Nanomechanical properties of multilayered amorphous carbon structures

Abstract

A possible route toward reducing the intrinsic compressive stress in as-grown amorphous carbon films on Si substrates, with a high fraction of tetrahedral bonding, is by forming multilayered $a-\mathrm{C}$ structures composed of layers dense and rich in ${\mathrm{sp}}^3$ sites alternated by layers rich in ${\mathrm{sp}}^2$ geometries, a type of an amorphous superlattice. We present here a combined theoretical and experimental effort to investigate the stability, stress, and elastic properties of this type of $a-\mathrm{C}$ material. Our theoretical approach is based on Monte Carlo simulations within an empirical potential scheme, while the experimental part consists of spectroscopic ellipsometry, x-ray reflectivity, stress, and nanoindentation measurements in films prepared by magnetron sputtering.
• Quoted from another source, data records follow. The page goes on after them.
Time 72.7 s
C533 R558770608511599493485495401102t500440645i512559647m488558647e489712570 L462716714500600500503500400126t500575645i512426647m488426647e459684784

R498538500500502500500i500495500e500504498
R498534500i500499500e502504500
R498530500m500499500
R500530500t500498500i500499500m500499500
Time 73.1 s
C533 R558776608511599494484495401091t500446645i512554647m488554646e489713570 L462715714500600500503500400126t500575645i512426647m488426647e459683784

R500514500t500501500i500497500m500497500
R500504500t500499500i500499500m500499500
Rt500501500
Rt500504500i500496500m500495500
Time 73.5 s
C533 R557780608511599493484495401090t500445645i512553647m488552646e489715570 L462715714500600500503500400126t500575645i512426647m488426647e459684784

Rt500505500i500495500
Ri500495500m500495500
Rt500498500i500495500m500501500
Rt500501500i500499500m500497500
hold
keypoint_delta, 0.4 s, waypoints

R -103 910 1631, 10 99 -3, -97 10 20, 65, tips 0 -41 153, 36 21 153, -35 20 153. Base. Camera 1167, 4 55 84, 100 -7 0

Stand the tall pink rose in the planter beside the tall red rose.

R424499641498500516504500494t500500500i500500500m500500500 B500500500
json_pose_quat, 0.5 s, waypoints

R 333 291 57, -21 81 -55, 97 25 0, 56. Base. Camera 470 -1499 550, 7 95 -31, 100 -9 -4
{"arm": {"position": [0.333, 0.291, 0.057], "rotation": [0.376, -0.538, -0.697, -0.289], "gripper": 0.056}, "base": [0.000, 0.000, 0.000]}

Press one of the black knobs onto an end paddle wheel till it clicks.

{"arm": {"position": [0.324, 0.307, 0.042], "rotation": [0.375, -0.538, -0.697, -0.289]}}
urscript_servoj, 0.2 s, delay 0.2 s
Our central result is that the average stress in the multilayered structures is nearly eliminated through layer-by-layer stress compensation, yet the fraction of ${\mathrm{sp}}^3$ sites in the dense regions remains high, sustained by the overwhelmingly compressive local stresses. The ${\mathrm{sp}}^3$-rich layers are stable both against a moderate increase of the width of the low-density layers, as well as under thermal annealing. The elastic moduli of the multilayered films are comparable with those of single-layer films. This, in conjuction with their low stress, makes them suitable for mechanical purposes.